MCP Core Concepts
Everything you need to understand MCP from scratch — its architecture, message types, transports.
What is MCP and why should you care?
If you’ve been building software for any meaningful amount of time, you’ve watched the industry cycle through integration standards — SOAP, REST, GraphQL, gRPC. Each one solved a real problem: how do two systems talk to each other in a structured, predictable way?
The Model Context Protocol (MCP) is the latest entry in that lineage, but it solves a fundamentally different problem. MCP isn’t about how your frontend talks to your backend. It’s about how AI models talk to tools, data sources, and external systems.
Think about it this way: when you use an AI assistant like Claude, it’s incredibly good at reasoning and generating text. But it’s trapped inside its own context window. It can’t check your calendar, query your database, search the web, or trigger a deployment pipeline — unless someone gives it a structured way to do those things. That structured way is MCP.
MCP is an open protocol — originally developed by Anthropic, but designed to be vendor-neutral and community-driven. It defines a standard way for AI models (the “client” side) to discover, negotiate with, and invoke capabilities exposed by external systems (the “server” side).
The problem MCP solves
Before MCP, every AI tool integration was bespoke. If you wanted Claude to interact with GitHub, you’d build a custom plugin. If you wanted it to query Postgres, you’d build another one. Each integration had its own message format, its own authentication story, its own error handling. It was like the pre-REST era — a mess of point-to-point integrations that didn’t compose.
The consequences were painful:
For tool builders, you had to write separate integrations for every AI provider — one for OpenAI’s function calling format, another for Claude’s tool use format, another for Gemini. The same tool, reimplemented three times.
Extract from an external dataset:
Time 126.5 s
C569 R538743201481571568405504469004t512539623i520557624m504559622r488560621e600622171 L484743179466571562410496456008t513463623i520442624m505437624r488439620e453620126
For AI application developers, you couldn’t mix and match. Switching AI providers meant rewriting all your tool integrations. You were locked in — not by the model itself, but by the plumbing around it.
For enterprises, the security story was a nightmare. Each custom integration had its own trust model. There was no standardized way to enforce consent, rate limiting, or data flow controls across all AI-tool interactions.
MCP solves all three of these by establishing a single, open protocol that any client and any server can implement. Build your tool once as an MCP server, and it works with every MCP-compatible AI client. Switch your AI provider, and all your tools keep working. Enforce your security policies in one place, and they apply to every integration.
The two-layer architecture
MCP's architecture is elegantly simple. The entire protocol is split into exactly two layers, each with a clearly defined responsibility. If you've ever worked with the OSI model or even just the separation between ASP.NET's middleware pipeline (how requests are processed) and Kestrel (how bytes move over the wire), this pattern will feel immediately familiar.
The Data Layer — what to say
The Data Layer is the brain of the protocol. It defines what clients and servers say to each other — the structure of messages, the semantics of each operation, and the rules governing the conversation lifecycle.
It’s built on top of JSON-RPC 2.0, which is a lightweight remote procedure call protocol that uses JSON as its data format. If you’ve never encountered JSON-RPC before, think of it as “HTTP endpoints, but instead of URLs and verbs, you have a method string and params object.”
The Data Layer handles three core responsibilities: defining the message structure (request, response, notification), managing the connection lifecycle (initialization, capability negotiation, shutdown), and exposing protocol primitives (tools, resources, and prompts — the things an MCP server can offer).
The Transport Layer — how to deliver it
The Transport Layer is the postal service. It doesn’t care about what’s inside the envelope — it just makes sure the envelope gets from point A to point B reliably.
MCP supports two transport mechanisms:
Stdio (Standard I/O) is used for local communication. The MCP client spawns the MCP server as a child process and they talk through stdin/stdout pipes. This is fast, requires zero network configuration, and is the default for local development tools. I
Streamable HTTP with Server-Sent Events (SSE) is used for remote communication. The client sends messages to the server via HTTP POST requests, and the server can push real-time updates back via SSE. This is the transport you’d use when your MCP server is running on a different machine — say, as a cloud service.
As a engineer who’s spent years building APIs and distributed systems, MCP feels like a natural evolution. It takes patterns we already know — request/response messaging, service discovery, middleware pipelines — and adapts them for the AI agent era. The protocol is intentionally simple: JSON-RPC 2.0 messages flowing over either local stdio or remote HTTP, with a clean lifecycle of initialize → discover → execute.